Antes de serem assim com as suas cores e os seus aromas.
Eram minúsculas sementes deixadas nas terras dos ventos e do Sol.
Das chuvas e do tempo.
Nas semanas e meses que seguem um percurso.
Para depois florescerem docemente como manga,cacau,cupuaçu,
açaí,acerola,goiaba,
abacate ou abacaxi.
E com mais doces frutos que ainda estarão florescendo.
Ou com outros sabores.
Ainda salgados e um pouco amargos,mas saborosos.
Como repolho,macaxeira,
beterraba,cenoura,
batata.
E com mais sabores amargos e salgados que irão florescer por tantos dias que nascerão.
Como esses frutos ou legumes coloridos.
Que foram deixados nas terras que são parte de um querido planeta.

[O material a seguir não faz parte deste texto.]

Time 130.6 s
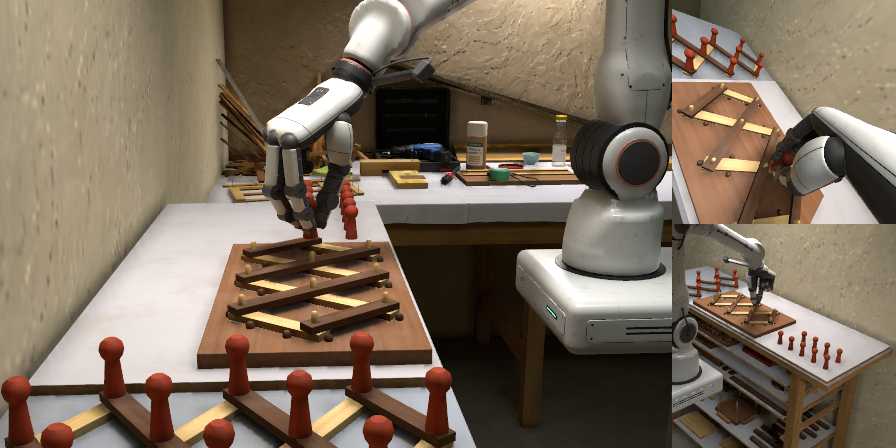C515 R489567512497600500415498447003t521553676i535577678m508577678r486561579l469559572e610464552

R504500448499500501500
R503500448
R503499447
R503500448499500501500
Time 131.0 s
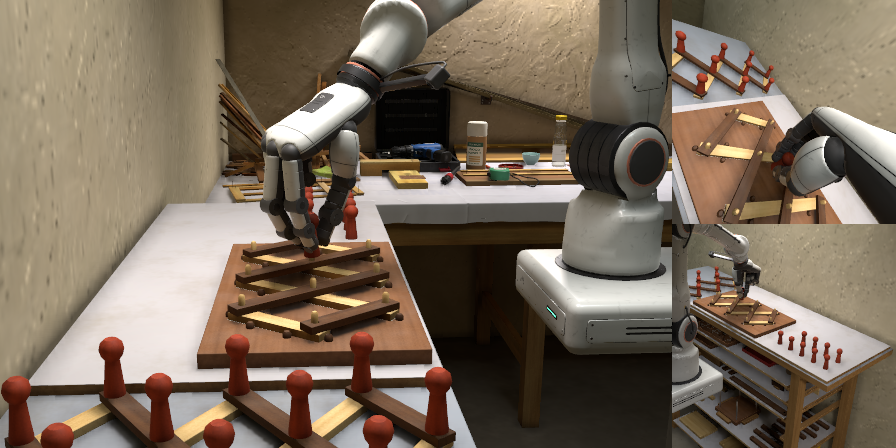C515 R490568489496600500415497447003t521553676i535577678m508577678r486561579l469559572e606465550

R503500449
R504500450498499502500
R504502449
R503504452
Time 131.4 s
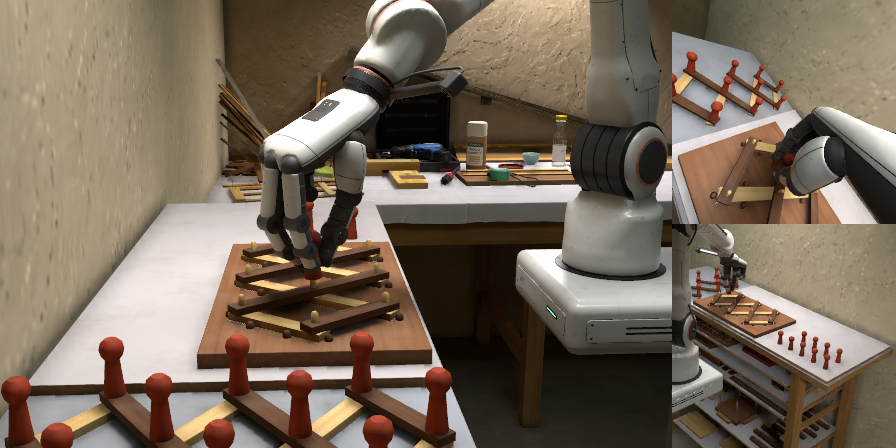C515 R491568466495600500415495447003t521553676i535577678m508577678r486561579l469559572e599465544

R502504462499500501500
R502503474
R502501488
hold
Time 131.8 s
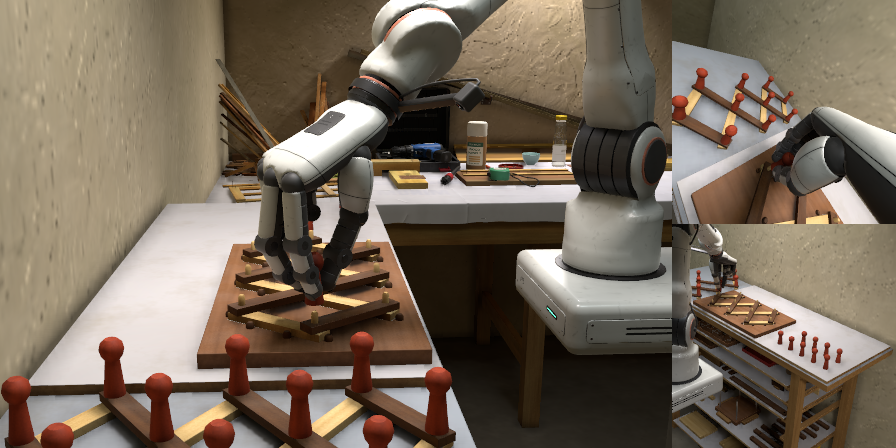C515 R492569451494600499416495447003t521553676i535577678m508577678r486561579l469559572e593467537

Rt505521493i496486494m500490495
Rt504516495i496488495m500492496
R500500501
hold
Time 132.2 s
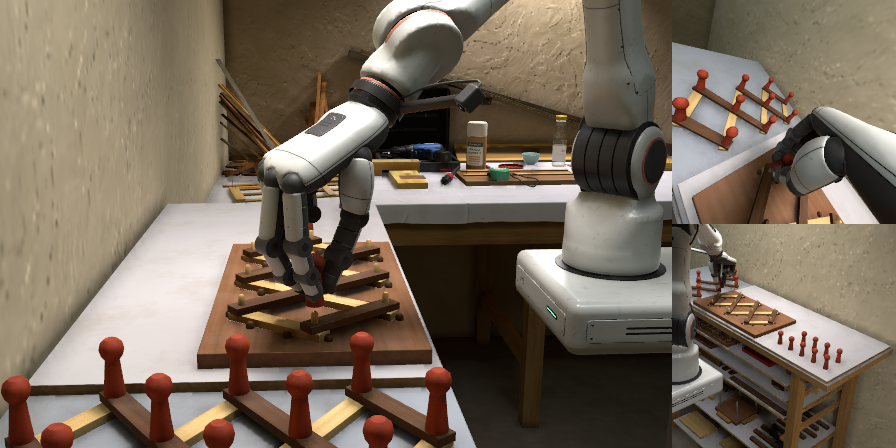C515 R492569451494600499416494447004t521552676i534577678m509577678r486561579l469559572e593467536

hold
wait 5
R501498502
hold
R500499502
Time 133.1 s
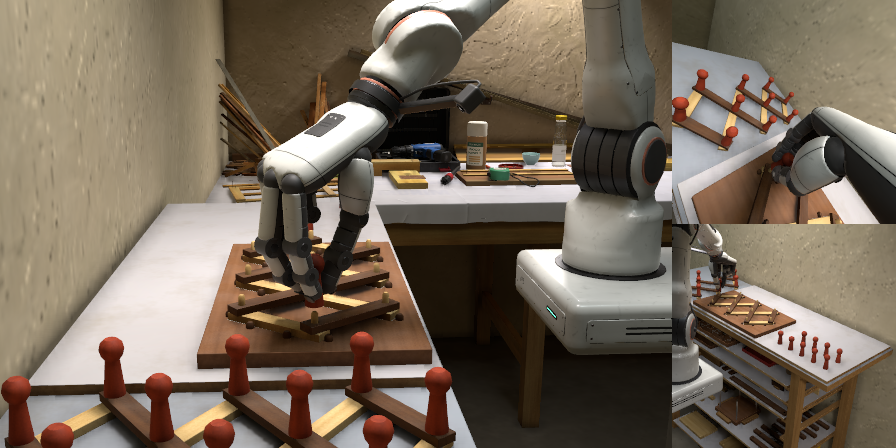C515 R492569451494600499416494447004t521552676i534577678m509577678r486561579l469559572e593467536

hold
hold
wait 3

Deixados pelos ventos e nas brisas do tempo.
Sendo iluminados por uma estrela fascinante e protetora.
Sob a sua luz e do azul do céu cada minúscula semente é acolhida.
Também pelas quatro estações.
Até que novamente sejam coloridas árvores ou plantas.
Com galhos e folhas que crescem em cada instante.
Nas plantas com raízes finas e fortalecidas.
São muitas as árvores frutíferas.
Com os seus frutos pequenos,médios ou grandes.
Em cada cor,um sabor.
Ou em uma raiz uma planta que não fica tão distante dessas terras.
Nos seus legumes com uma cor predominante marron.
Que após alguns ventos outras cores se mostram.
Em cada galho ou uma folha de planta antes de um outro legume ou um fruto,haverá uma flor.
Muito mais do que uma flor.
Mas antes disso acontecer ainda serão minúsculas sementes esperando o próximo florescer.
Com o cultivo do tempo e das chuvas.
Com os toques das brisas e dos ventos.
No colorido das quatro estações.
Na gratidão do azul do céu.
E do seu lugar no céu mais uma vez terá florescido o Sol.
Uma Revoada Sob Milhares De Estrelas.
Era mais uma outra noite maravilhosa com milhares de estrelas e a querida Lua.
Com milhares de estrelas ao seu lado.
Milhares de estrelas em anos-luz de distância que aos olhos da Lua pareciam mais perto.
Milagres brilhantes atravessando o tempo de cada estrela e vindo até mais uma noite.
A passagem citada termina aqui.